Os preços dos produtos orgânicos são mais caros se comparado com o valor que é comercializado o convencional. Existe uma parcela, um público que busca os alimentos neste segmento. Porém, ainda não é o suficiente para que as empresas instaladas dentro das Centrais de Abastecimento, as Ceasas trabalhem com os hortifrútis sem defensivos agrícolas. De acordo com a assessoria de imprensa da Ceasa do Ceará, o Mercado ainda não trabalha com este item.

Já o departamento de comunicação da Ceasa de Santa Catarina a situação é um pouco diferente. O Entreposto catarinense emitiu uma nota, esclarecendo que a Ceasa-SC está criando ações para aumentar o número de orgânicos dentro das unidades, mas por se tratar de um produto de valor agregado um pouco elevado, muitos consumidores ainda não consomem como deveriam. Mesmo com algumas campanhas na TV, jornais, revista, o poder aquisitivo financeiro do brasileiro está cada vez mais achatado e isso impede o crescimento de produtores e consumidores de produtos orgânicos (devidamente certificados). Porém, no ano de 2016, foram comercializadas aproximadamente 320 toneladas de produtos orgânicos (número pequeno). No mercado há apenas um Box e cerca de cinco produtores que trabalham exclusivamente com orgânicos totalmente certificados e fiscalizados. 

No maior mercado atacadista da América Latina e o terceiro maior do mundo, a CEAGESP - Companhia de Entrepostos e Armazéns Gerais de São Paulo, apenas duas empresas que atuam com este tipo de produto. Para o permissionário João Clodoaldo, os comerciantes do Entreposto paulista, ainda não trabalham com os alimentos sem defensivos, por causa da falta de produção.“Para mim, a maior dificuldade seria a oferta do produto. Se caso, o meu cliente precisasse do produto orgânico, eu poderia ter hoje, mas amanhã já não teria mais, porque a oferta é bem pouca. Por isso, aqui no Mercado se concentrou-se em dois ou três distribuidores de orgânicos”, explica Clodoaldo.   

Entretanto, há muito tempo, outras empresas já tentaram comercializar esse tipo de alimento na Ceasa de São Paulo, porém sem sucesso. “Aqui teve, há uns 10 anos atrás, no pavilhão, uma cooperativa de produtos orgânicos e não foi para frente. Juntou vários produtores, começaram a comercializar vários alimentos orgânicos, mas não deu certo”, lembra o permissionário Ênio Kiyohara.  Outro detalhe mencionado pelo Ênio é a durabilidade do produto. “Hoje, o alimento orgânico, ele dura, em média, uns dois ou três dias. Então, o consumidor não vai ao mercado dois ou três dias comprar em pequenas quantidades para consumir naquele dia ou no dia seguinte. O cliente faz uma compra semanal ou duas vezes na semana, no máximo” ressalta. 

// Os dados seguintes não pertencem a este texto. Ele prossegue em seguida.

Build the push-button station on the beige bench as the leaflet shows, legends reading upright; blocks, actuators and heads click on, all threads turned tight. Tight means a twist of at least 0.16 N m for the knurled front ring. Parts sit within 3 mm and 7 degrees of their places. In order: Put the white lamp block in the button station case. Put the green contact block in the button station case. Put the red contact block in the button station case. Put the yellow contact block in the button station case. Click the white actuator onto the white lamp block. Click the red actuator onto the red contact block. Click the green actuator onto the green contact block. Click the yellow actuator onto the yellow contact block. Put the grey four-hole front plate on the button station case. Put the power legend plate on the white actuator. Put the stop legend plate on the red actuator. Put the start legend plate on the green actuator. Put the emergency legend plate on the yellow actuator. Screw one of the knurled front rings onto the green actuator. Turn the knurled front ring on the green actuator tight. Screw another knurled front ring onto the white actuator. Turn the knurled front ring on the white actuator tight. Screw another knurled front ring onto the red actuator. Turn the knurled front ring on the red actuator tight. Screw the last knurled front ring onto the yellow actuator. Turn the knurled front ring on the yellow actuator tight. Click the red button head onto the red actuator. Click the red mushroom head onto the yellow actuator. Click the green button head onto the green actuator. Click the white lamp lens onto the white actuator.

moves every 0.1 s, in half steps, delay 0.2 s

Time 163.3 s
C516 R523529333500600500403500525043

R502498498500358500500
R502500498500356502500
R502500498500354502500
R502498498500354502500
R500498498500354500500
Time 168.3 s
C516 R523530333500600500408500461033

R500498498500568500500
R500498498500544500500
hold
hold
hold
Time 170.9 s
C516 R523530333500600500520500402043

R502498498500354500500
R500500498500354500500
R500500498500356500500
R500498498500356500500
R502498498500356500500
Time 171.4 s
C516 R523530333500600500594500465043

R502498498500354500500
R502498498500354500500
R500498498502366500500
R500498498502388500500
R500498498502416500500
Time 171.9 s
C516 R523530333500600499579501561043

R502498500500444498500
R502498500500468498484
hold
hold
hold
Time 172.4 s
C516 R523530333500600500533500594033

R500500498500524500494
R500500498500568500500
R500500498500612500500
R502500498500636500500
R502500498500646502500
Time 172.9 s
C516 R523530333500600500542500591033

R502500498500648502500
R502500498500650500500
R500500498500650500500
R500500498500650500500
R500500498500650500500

A Empresa Terra Frutas Orgânicas produzem frutas orgânicas há mais de 10 anos. A região produtora fica em Bebedouro, cidade interior de São Paulo, com frotas próprias, o estabelecimento comercializa o produto para o Brasil todo. Para a proprietária Luciana Aparecida Dias da Silveira Carbone, a maior dificuldade é o que leva a continuar. ”Aqui é um grande desafio, mas estar aqui temos a possibilidade de comercializar para o país inteiro. As principais distribuidoras especializadas de hortifrúti estão aqui dentro. E temos também, a oportunidade de atuarmos fora do mudo da CEAGESP, já que participamos de muitas feiras”, explica Luciana.